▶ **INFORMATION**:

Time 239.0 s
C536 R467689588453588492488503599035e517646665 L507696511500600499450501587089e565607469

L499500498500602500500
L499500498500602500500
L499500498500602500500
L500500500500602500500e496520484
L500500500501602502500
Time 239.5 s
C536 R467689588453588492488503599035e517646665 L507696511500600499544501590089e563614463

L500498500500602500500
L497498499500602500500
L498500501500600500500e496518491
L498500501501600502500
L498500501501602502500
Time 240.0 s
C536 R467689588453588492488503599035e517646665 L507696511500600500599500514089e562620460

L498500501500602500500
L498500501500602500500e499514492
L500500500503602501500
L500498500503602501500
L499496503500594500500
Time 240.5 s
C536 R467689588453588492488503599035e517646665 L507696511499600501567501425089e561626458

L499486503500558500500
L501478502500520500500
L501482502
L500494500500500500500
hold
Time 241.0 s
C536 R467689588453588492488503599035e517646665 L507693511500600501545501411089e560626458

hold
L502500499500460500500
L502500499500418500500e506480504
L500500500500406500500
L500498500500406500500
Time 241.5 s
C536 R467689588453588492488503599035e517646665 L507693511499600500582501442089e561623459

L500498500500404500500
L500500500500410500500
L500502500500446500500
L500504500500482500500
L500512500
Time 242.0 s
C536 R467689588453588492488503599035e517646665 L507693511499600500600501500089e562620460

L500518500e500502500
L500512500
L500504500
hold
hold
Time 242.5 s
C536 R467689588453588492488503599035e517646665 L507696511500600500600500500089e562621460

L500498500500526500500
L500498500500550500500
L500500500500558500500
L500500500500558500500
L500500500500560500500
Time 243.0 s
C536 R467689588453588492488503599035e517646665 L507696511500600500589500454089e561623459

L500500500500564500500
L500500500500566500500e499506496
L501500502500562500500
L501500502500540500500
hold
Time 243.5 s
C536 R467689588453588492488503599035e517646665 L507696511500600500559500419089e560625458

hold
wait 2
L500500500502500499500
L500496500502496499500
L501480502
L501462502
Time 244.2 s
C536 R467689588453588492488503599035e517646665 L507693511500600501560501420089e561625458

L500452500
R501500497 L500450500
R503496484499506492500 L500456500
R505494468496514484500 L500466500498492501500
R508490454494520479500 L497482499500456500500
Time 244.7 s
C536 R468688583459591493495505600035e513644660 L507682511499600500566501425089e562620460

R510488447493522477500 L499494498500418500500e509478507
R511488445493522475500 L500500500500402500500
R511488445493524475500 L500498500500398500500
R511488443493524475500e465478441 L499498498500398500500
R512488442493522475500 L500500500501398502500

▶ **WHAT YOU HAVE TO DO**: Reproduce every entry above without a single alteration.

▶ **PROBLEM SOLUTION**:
Time 239.0 s
C536 R467689588453588492488503599035e517646665 L507696511500600499450501587089e565607469

L499500498500602500500
L499500498500602500500
L499500498500602500500
L500500500500602500500e496520484
L500500500501602502500
Time 239.5 s
C536 R467689588453588492488503599035e517646665 L507696511500600499544501590089e563614463

L500498500500602500500
L497498499500602500500
L498500501500600500500e496518491
L498500501501600502500
L498500501501602502500
Time 240.0 s
C536 R467689588453588492488503599035e517646665 L507696511500600500599500514089e562620460

L498500501500602500500
L498500501500602500500e499514492
L500500500503602501500
L500498500503602501500
L499496503500594500500
Time 240.5 s
C536 R467689588453588492488503599035e517646665 L507696511499600501567501425089e561626458

L499486503500558500500
L501478502500520500500
L501482502
L500494500500500500500
hold
Time 241.0 s
C536 R467689588453588492488503599035e517646665 L507693511500600501545501411089e560626458

hold
L502500499500460500500
L502500499500418500500e506480504
L500500500500406500500
L500498500500406500500
Time 241.5 s
C536 R467689588453588492488503599035e517646665 L507693511499600500582501442089e561623459

L500498500500404500500
L500500500500410500500
L500502500500446500500
L500504500500482500500
L500512500
Time 242.0 s
C536 R467689588453588492488503599035e517646665 L507693511499600500600501500089e562620460

L500518500e500502500
L500512500
L500504500
hold
hold
Time 242.5 s
C536 R467689588453588492488503599035e517646665 L507696511500600500600500500089e562621460

L500498500500526500500
L500498500500550500500
L500500500500558500500
L500500500500558500500
L500500500500560500500
Time 243.0 s
C536 R467689588453588492488503599035e517646665 L507696511500600500589500454089e561623459

L500500500500564500500
L500500500500566500500e499506496
L501500502500562500500
L501500502500540500500
hold
Time 243.5 s
C536 R467689588453588492488503599035e517646665 L507696511500600500559500419089e560625458

hold
wait 2
L500500500502500499500
L500496500502496499500
L501480502
L501462502
Time 244.2 s
C536 R467689588453588492488503599035e517646665 L507693511500600501560501420089e561625458

L500452500
R501500497 L500450500
R503496484499506492500 L500456500
R505494468496514484500 L500466500498492501500
R508490454494520479500 L497482499500456500500
Time 244.7 s
C536 R468688583459591493495505600035e513644660 L507682511499600500566501425089e562620460

R510488447493522477500 L499494498500418500500e509478507
R511488445493522475500 L500500500500402500500
R511488445493524475500 L500498500500398500500
R511488443493524475500e465478441 L499498498500398500500
R512488442493522475500 L500500500501398502500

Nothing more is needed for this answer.